The registry includes affected individuals with congenital muscular dystrophy, congenital myopathy, and congenital myasthenic syndrome and registers through the late onset spectrum for these disease groups. The CMDIR was created to identify the global congenital muscle disease population to raise awareness, standards of care, clinical trials, and in the future, a treatment or cure. Simply put, we will not be successful in finding a treatment or cure unless we know who the affected individuals are, what the diagnosis is, and how the disease is affecting the individual.
Registering in the CMDIR means that you will enter demographic information and complete an intake survey. We would then ask that you provide records regarding the diagnosis and treatment of CMD, including genetic testing, muscle biopsy, pulmonary function testing, sleep studies, clinic visit notes, and hospital discharge summaries.
Title: Clinical Trial Readiness for the Dystroglycanopathies
Principal Investigator: Katherine Mathews, MD
University of Iowa
Iowa City, IA
Muscular dystrophies are a diverse group of inherited disorders characterized by progressive muscle weakness and wasting. The disorders are caused by mutations, or changes, in genes. Genes are tiny pieces of inherited material (DNA) that direct the body to make certain kinds of proteins.
In this study, researchers will examine the clinical presentation of muscular dystrophy caused by abnormal glycosylation of alpha-dystroglycan. Patients with dystroglycanopathies could have mutations in any one of the 18 currently identified genes or evidence of dystroglycanopathy in biopsied muscle tissue. Symptoms range from congenital muscular dystrophy that may involve the brain and eye through an adult-onset limb-girdle muscular dystrophy.

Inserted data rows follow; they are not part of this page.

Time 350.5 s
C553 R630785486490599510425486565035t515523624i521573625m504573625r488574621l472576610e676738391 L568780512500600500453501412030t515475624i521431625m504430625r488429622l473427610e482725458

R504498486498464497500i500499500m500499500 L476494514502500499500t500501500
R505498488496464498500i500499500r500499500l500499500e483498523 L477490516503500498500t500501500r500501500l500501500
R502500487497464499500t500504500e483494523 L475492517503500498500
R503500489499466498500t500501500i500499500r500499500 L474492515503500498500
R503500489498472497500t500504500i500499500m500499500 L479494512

The study involves a clinical evaluation at the University of Iowa. The evaluation includes muscle strength and motor ability testing, lung function testing, quality of life and activity assessment, and a review of past medical history. Portions of this evaluation will be repeated yearly. Financial assistance is available for travel to Iowa City. Support is also available for genetic testing for people with a dystroglycanopathy diagnosis based on muscle or skin biopsy analysis.
Knowledge gained from this study will improve healthcare recommendations for people with dystroglycanopathies and provide a baseline for further research, including potential treatment options.